The check-in you do even when the day's been rubbish.
That's usually what helps. Not perfection. Not pretending. Just slightly more honest attention.
A better way to talk about anxiety
At MoodFire, we think mental health support should feel honest, not preachy.
No slogans. No toxic shine. And definitely not the idea that recovery starts by pretending you feel great when you don't.

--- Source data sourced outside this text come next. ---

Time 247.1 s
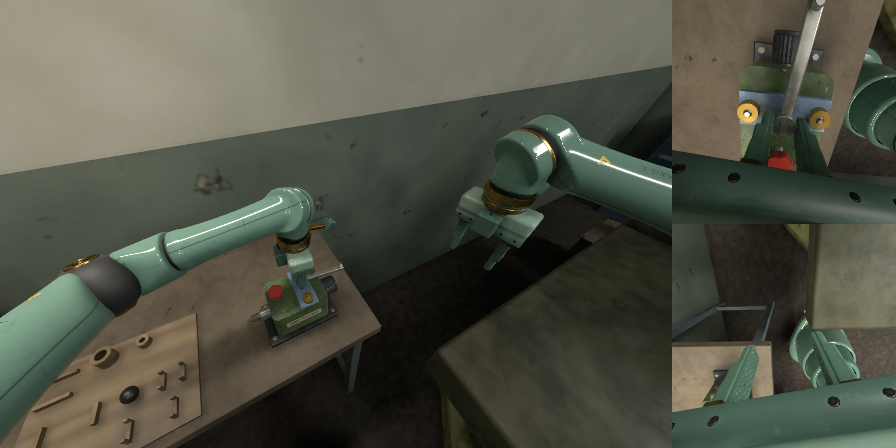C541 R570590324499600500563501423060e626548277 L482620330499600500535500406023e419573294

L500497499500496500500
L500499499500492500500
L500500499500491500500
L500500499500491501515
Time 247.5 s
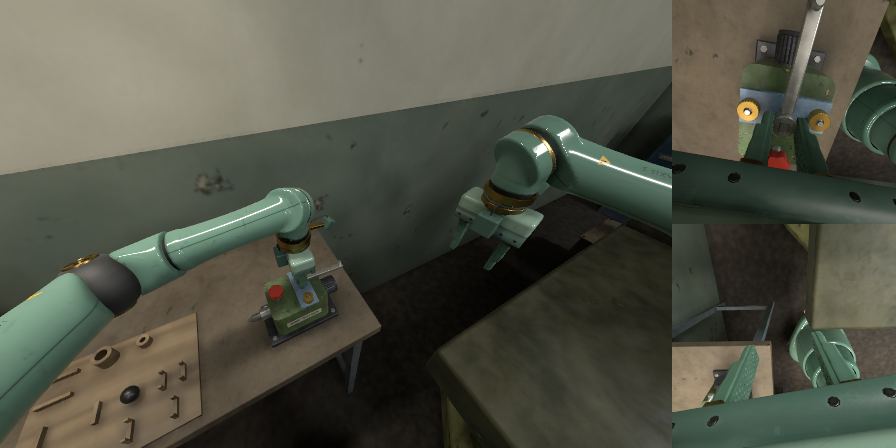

Sometimes the most useful thing isn't trying to become a more positive person. It's figuring out what's actually going on in your body and your head, then reaching for a practical tool when it all gets loud.
A breathing exercise when your chest locks up.
A reframing prompt when your thoughts won't stop spinning.
A grounding technique when you need to land back in the present.
No pressure. No judgement. No “good vibes only.”
Just a calmer, more realistic place to start.
Sources
- Deloitte, 2025 Gen Z and Millennial Survey.
- NHS England, Adult Psychiatric Morbidity Survey: Survey of Mental Health and Wellbeing, England 2023/24.
- YoungMinds, Increase in young people waiting over a year for mental health support.
- International Journal of Indian Psychology, The Dark Side of Positivity: How Toxic Positivity Contributes to Emotional Suppression and Mental Health Struggles.
- Feltner, M.E., Toxic Positivity and Perceptions of Mental Health, University of South Carolina.
- Carpenter et al. (2018), Cognitive behavioral therapy for anxiety and related disorders: A meta-analysis of randomized placebo-controlled trials.
- van Dis et al. (2020), Long-term Outcomes of Cognitive Behavioral Therapy for Anxiety-Related Disorders.
- Zaccaro et al. (2018), How Breath-Control Can Change Your Life: A Systematic Review on Psycho-Physiological Correlates of Slow Breathing.
- Laborde et al. (2022), Effects of voluntary slow breathing on heart rate and heart rate variability: A systematic review and meta-analysis.
- Scott et al. (2025), Ground yourself: Using five senses technique to cope with test anxiety among nursing students.
- Diniz et al. (2023), The effects of gratitude interventions: a systematic review and meta-analysis.
- Fekete et al. (2022), A Brief Gratitude Writing Intervention Decreased Stress and Negative Affect During the COVID-19 Pandemic.